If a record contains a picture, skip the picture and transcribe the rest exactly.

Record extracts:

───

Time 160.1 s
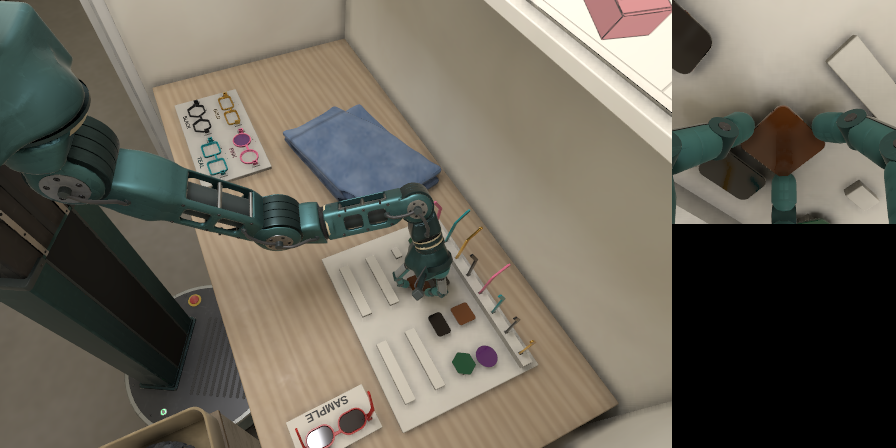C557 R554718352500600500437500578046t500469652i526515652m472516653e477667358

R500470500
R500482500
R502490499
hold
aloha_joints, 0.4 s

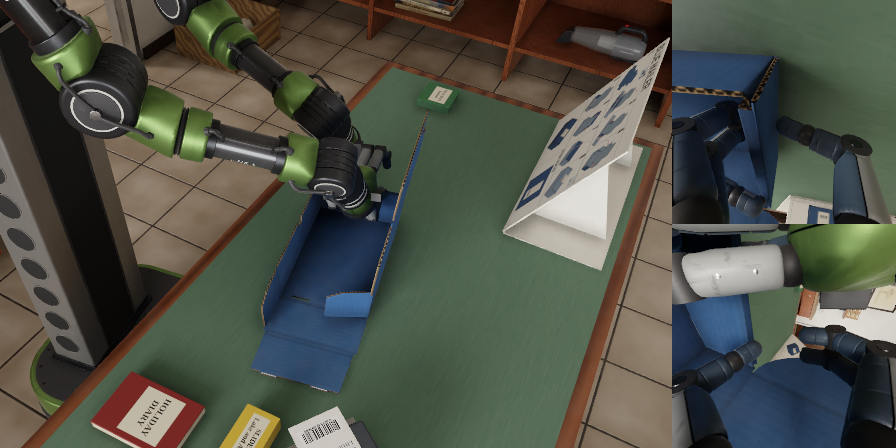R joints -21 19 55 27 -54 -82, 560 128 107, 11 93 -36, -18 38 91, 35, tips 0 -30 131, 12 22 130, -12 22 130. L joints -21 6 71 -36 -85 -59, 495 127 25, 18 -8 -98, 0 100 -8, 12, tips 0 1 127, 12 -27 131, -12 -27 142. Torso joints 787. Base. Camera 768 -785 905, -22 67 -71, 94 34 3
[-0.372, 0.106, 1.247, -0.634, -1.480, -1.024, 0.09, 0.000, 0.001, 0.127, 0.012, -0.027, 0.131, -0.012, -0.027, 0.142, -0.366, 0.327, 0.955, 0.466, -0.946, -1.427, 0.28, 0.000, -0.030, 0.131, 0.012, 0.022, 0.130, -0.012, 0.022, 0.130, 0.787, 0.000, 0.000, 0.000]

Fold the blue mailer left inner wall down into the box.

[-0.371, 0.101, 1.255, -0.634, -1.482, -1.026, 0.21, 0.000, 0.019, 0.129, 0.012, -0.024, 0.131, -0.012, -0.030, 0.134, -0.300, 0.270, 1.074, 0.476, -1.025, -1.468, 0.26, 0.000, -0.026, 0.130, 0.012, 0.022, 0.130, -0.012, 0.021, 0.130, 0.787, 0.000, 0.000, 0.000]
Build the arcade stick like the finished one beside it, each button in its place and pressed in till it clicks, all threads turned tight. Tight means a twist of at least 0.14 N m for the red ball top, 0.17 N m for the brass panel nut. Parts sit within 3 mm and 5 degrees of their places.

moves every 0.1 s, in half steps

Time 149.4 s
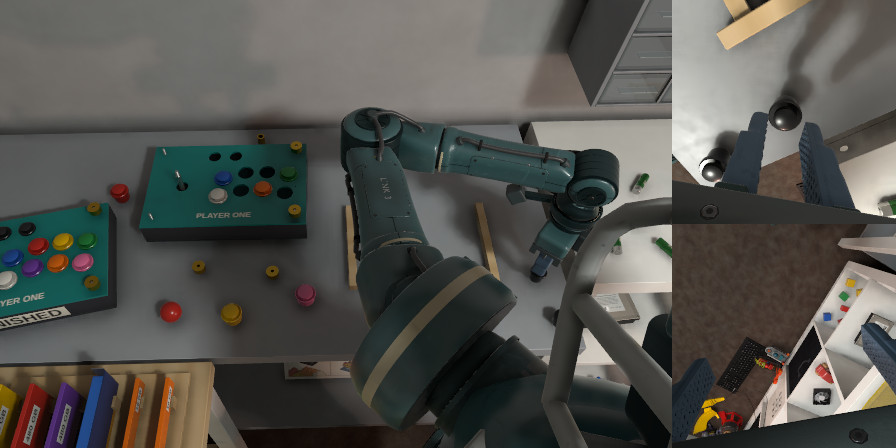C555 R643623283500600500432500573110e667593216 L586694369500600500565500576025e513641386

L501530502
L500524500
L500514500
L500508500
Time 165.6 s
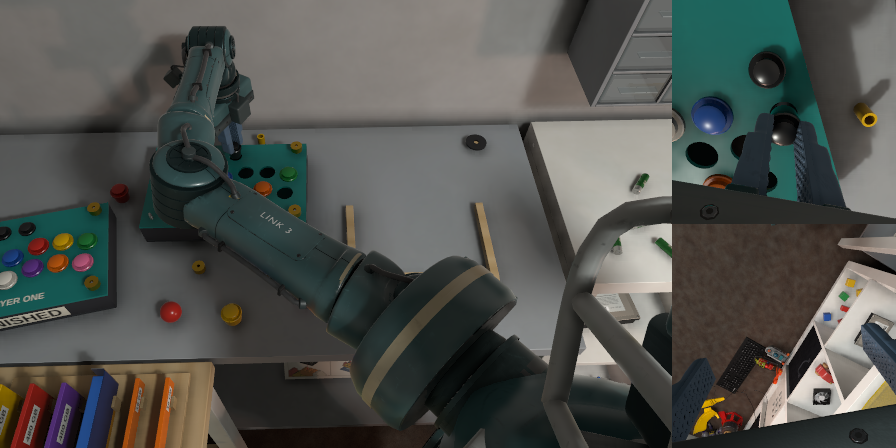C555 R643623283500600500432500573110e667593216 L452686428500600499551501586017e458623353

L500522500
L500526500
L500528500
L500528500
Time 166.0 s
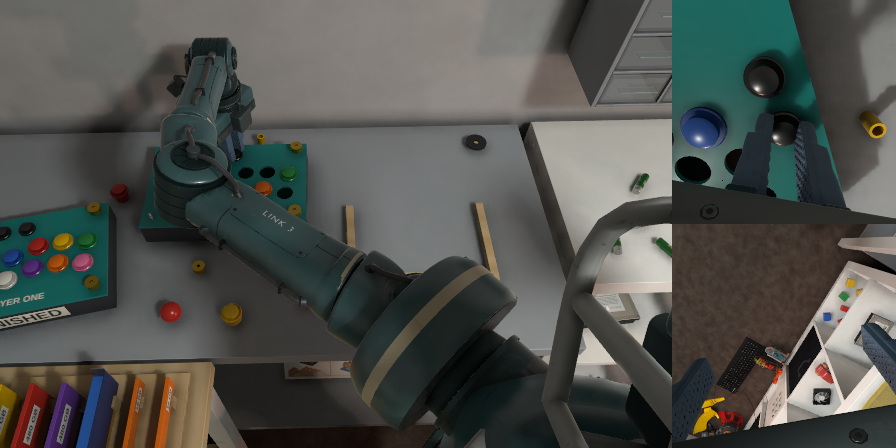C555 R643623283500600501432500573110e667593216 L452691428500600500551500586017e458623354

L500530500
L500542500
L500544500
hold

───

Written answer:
Time 160.1 s
C557 R554718352500600500437500578046t500469652i526515652m472516653e477667358

R500470500
R500482500
R502490499
hold
aloha_joints, 0.4 s

R joints -21 19 55 27 -54 -82, 560 128 107, 11 93 -36, -18 38 91, 35, tips 0 -30 131, 12 22 130, -12 22 130. L joints -21 6 71 -36 -85 -59, 495 127 25, 18 -8 -98, 0 100 -8, 12, tips 0 1 127, 12 -27 131, -12 -27 142. Torso joints 787. Base. Camera 768 -785 905, -22 67 -71, 94 34 3
[-0.372, 0.106, 1.247, -0.634, -1.480, -1.024, 0.09, 0.000, 0.001, 0.127, 0.012, -0.027, 0.131, -0.012, -0.027, 0.142, -0.366, 0.327, 0.955, 0.466, -0.946, -1.427, 0.28, 0.000, -0.030, 0.131, 0.012, 0.022, 0.130, -0.012, 0.022, 0.130, 0.787, 0.000, 0.000, 0.000]

Fold the blue mailer left inner wall down into the box.

[-0.371, 0.101, 1.255, -0.634, -1.482, -1.026, 0.21, 0.000, 0.019, 0.129, 0.012, -0.024, 0.131, -0.012, -0.030, 0.134, -0.300, 0.270, 1.074, 0.476, -1.025, -1.468, 0.26, 0.000, -0.026, 0.130, 0.012, 0.022, 0.130, -0.012, 0.021, 0.130, 0.787, 0.000, 0.000, 0.000]
Build the arcade stick like the finished one beside it, each button in its place and pressed in till it clicks, all threads turned tight. Tight means a twist of at least 0.14 N m for the red ball top, 0.17 N m for the brass panel nut. Parts sit within 3 mm and 5 degrees of their places.

moves every 0.1 s, in half steps

Time 149.4 s
C555 R643623283500600500432500573110e667593216 L586694369500600500565500576025e513641386

L501530502
L500524500
L500514500
L500508500
Time 165.6 s
C555 R643623283500600500432500573110e667593216 L452686428500600499551501586017e458623353

L500522500
L500526500
L500528500
L500528500
Time 166.0 s
C555 R643623283500600501432500573110e667593216 L452691428500600500551500586017e458623354

L500530500
L500542500
L500544500
hold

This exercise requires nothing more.